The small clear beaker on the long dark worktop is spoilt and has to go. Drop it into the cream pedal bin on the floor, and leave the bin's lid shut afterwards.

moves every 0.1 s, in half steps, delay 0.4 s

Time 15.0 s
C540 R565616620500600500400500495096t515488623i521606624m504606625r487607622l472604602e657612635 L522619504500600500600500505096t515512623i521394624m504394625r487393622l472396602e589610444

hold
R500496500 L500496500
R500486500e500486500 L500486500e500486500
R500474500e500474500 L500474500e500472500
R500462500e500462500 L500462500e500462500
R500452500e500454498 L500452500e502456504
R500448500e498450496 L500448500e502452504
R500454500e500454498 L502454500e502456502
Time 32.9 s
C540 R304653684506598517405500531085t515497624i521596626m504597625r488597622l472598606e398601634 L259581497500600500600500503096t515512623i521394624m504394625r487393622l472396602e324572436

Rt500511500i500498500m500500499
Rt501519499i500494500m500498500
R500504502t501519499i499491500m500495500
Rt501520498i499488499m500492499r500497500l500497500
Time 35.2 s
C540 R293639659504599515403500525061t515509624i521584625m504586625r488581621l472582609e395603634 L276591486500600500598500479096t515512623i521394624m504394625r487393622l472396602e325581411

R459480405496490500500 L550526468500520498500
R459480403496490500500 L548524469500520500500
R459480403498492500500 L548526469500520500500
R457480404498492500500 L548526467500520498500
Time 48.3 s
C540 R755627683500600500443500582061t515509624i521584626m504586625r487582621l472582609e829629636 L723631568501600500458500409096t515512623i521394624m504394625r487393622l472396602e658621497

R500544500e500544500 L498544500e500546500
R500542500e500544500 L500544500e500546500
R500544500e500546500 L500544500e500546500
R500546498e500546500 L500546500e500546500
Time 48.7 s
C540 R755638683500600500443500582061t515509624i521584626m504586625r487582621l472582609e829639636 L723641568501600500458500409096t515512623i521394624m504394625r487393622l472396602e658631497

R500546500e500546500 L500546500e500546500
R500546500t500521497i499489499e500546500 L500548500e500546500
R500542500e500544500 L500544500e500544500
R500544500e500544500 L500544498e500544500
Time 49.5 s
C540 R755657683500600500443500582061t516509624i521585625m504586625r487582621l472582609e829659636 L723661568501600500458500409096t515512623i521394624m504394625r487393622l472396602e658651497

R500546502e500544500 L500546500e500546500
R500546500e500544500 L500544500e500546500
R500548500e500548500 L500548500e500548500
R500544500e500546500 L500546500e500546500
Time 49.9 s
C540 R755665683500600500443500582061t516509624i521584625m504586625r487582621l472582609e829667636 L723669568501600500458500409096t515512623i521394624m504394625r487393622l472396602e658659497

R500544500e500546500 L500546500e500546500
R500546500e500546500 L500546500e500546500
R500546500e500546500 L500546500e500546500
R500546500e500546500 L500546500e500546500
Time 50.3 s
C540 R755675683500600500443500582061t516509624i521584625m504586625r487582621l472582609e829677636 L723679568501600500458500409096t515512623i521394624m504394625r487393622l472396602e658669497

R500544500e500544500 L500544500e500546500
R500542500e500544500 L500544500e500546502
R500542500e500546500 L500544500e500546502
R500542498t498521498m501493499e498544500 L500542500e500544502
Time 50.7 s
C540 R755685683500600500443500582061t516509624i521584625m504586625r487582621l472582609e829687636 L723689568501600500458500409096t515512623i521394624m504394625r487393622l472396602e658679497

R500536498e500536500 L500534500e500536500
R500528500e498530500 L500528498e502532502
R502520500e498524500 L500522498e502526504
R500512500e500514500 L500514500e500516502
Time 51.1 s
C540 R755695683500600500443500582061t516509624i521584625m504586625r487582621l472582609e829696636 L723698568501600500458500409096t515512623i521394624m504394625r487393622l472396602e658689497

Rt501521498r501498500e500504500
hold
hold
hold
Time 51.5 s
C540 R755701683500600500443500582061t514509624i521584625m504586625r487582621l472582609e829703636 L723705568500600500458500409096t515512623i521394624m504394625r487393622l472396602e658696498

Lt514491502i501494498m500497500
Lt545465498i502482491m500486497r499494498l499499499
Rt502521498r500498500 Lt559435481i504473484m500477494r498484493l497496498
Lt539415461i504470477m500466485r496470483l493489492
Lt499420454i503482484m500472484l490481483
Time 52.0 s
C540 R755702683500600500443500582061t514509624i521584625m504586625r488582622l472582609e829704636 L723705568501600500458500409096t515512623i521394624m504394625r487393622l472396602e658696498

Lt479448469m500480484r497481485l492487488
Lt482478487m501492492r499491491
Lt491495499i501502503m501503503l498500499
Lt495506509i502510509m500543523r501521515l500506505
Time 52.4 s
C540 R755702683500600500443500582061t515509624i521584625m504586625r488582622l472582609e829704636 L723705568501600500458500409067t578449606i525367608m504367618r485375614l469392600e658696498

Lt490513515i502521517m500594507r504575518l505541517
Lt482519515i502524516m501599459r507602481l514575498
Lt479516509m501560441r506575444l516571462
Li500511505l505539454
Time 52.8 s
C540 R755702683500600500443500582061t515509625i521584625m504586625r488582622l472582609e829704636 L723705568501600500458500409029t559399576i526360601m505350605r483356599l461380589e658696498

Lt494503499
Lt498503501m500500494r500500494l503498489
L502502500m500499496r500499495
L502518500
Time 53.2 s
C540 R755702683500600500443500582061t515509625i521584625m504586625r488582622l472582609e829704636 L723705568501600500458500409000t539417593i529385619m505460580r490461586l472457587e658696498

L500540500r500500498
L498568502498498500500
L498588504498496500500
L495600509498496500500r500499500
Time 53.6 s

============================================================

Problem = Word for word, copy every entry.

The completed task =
The small clear beaker on the long dark worktop is spoilt and has to go. Drop it into the cream pedal bin on the floor, and leave the bin's lid shut afterwards.

moves every 0.1 s, in half steps, delay 0.4 s

Time 15.0 s
C540 R565616620500600500400500495096t515488623i521606624m504606625r487607622l472604602e657612635 L522619504500600500600500505096t515512623i521394624m504394625r487393622l472396602e589610444

hold
R500496500 L500496500
R500486500e500486500 L500486500e500486500
R500474500e500474500 L500474500e500472500
R500462500e500462500 L500462500e500462500
R500452500e500454498 L500452500e502456504
R500448500e498450496 L500448500e502452504
R500454500e500454498 L502454500e502456502
Time 32.9 s
C540 R304653684506598517405500531085t515497624i521596626m504597625r488597622l472598606e398601634 L259581497500600500600500503096t515512623i521394624m504394625r487393622l472396602e324572436

Rt500511500i500498500m500500499
Rt501519499i500494500m500498500
R500504502t501519499i499491500m500495500
Rt501520498i499488499m500492499r500497500l500497500
Time 35.2 s
C540 R293639659504599515403500525061t515509624i521584625m504586625r488581621l472582609e395603634 L276591486500600500598500479096t515512623i521394624m504394625r487393622l472396602e325581411

R459480405496490500500 L550526468500520498500
R459480403496490500500 L548524469500520500500
R459480403498492500500 L548526469500520500500
R457480404498492500500 L548526467500520498500
Time 48.3 s
C540 R755627683500600500443500582061t515509624i521584626m504586625r487582621l472582609e829629636 L723631568501600500458500409096t515512623i521394624m504394625r487393622l472396602e658621497

R500544500e500544500 L498544500e500546500
R500542500e500544500 L500544500e500546500
R500544500e500546500 L500544500e500546500
R500546498e500546500 L500546500e500546500
Time 48.7 s
C540 R755638683500600500443500582061t515509624i521584626m504586625r487582621l472582609e829639636 L723641568501600500458500409096t515512623i521394624m504394625r487393622l472396602e658631497

R500546500e500546500 L500546500e500546500
R500546500t500521497i499489499e500546500 L500548500e500546500
R500542500e500544500 L500544500e500544500
R500544500e500544500 L500544498e500544500
Time 49.5 s
C540 R755657683500600500443500582061t516509624i521585625m504586625r487582621l472582609e829659636 L723661568501600500458500409096t515512623i521394624m504394625r487393622l472396602e658651497

R500546502e500544500 L500546500e500546500
R500546500e500544500 L500544500e500546500
R500548500e500548500 L500548500e500548500
R500544500e500546500 L500546500e500546500
Time 49.9 s
C540 R755665683500600500443500582061t516509624i521584625m504586625r487582621l472582609e829667636 L723669568501600500458500409096t515512623i521394624m504394625r487393622l472396602e658659497

R500544500e500546500 L500546500e500546500
R500546500e500546500 L500546500e500546500
R500546500e500546500 L500546500e500546500
R500546500e500546500 L500546500e500546500
Time 50.3 s
C540 R755675683500600500443500582061t516509624i521584625m504586625r487582621l472582609e829677636 L723679568501600500458500409096t515512623i521394624m504394625r487393622l472396602e658669497

R500544500e500544500 L500544500e500546500
R500542500e500544500 L500544500e500546502
R500542500e500546500 L500544500e500546502
R500542498t498521498m501493499e498544500 L500542500e500544502
Time 50.7 s
C540 R755685683500600500443500582061t516509624i521584625m504586625r487582621l472582609e829687636 L723689568501600500458500409096t515512623i521394624m504394625r487393622l472396602e658679497

R500536498e500536500 L500534500e500536500
R500528500e498530500 L500528498e502532502
R502520500e498524500 L500522498e502526504
R500512500e500514500 L500514500e500516502
Time 51.1 s
C540 R755695683500600500443500582061t516509624i521584625m504586625r487582621l472582609e829696636 L723698568501600500458500409096t515512623i521394624m504394625r487393622l472396602e658689497

Rt501521498r501498500e500504500
hold
hold
hold
Time 51.5 s
C540 R755701683500600500443500582061t514509624i521584625m504586625r487582621l472582609e829703636 L723705568500600500458500409096t515512623i521394624m504394625r487393622l472396602e658696498

Lt514491502i501494498m500497500
Lt545465498i502482491m500486497r499494498l499499499
Rt502521498r500498500 Lt559435481i504473484m500477494r498484493l497496498
Lt539415461i504470477m500466485r496470483l493489492
Lt499420454i503482484m500472484l490481483
Time 52.0 s
C540 R755702683500600500443500582061t514509624i521584625m504586625r488582622l472582609e829704636 L723705568501600500458500409096t515512623i521394624m504394625r487393622l472396602e658696498

Lt479448469m500480484r497481485l492487488
Lt482478487m501492492r499491491
Lt491495499i501502503m501503503l498500499
Lt495506509i502510509m500543523r501521515l500506505
Time 52.4 s
C540 R755702683500600500443500582061t515509624i521584625m504586625r488582622l472582609e829704636 L723705568501600500458500409067t578449606i525367608m504367618r485375614l469392600e658696498

Lt490513515i502521517m500594507r504575518l505541517
Lt482519515i502524516m501599459r507602481l514575498
Lt479516509m501560441r506575444l516571462
Li500511505l505539454
Time 52.8 s
C540 R755702683500600500443500582061t515509625i521584625m504586625r488582622l472582609e829704636 L723705568501600500458500409029t559399576i526360601m505350605r483356599l461380589e658696498

Lt494503499
Lt498503501m500500494r500500494l503498489
L502502500m500499496r500499495
L502518500
Time 53.2 s
C540 R755702683500600500443500582061t515509625i521584625m504586625r488582622l472582609e829704636 L723705568501600500458500409000t539417593i529385619m505460580r490461586l472457587e658696498

L500540500r500500498
L498568502498498500500
L498588504498496500500
L495600509498496500500r500499500
Time 53.6 s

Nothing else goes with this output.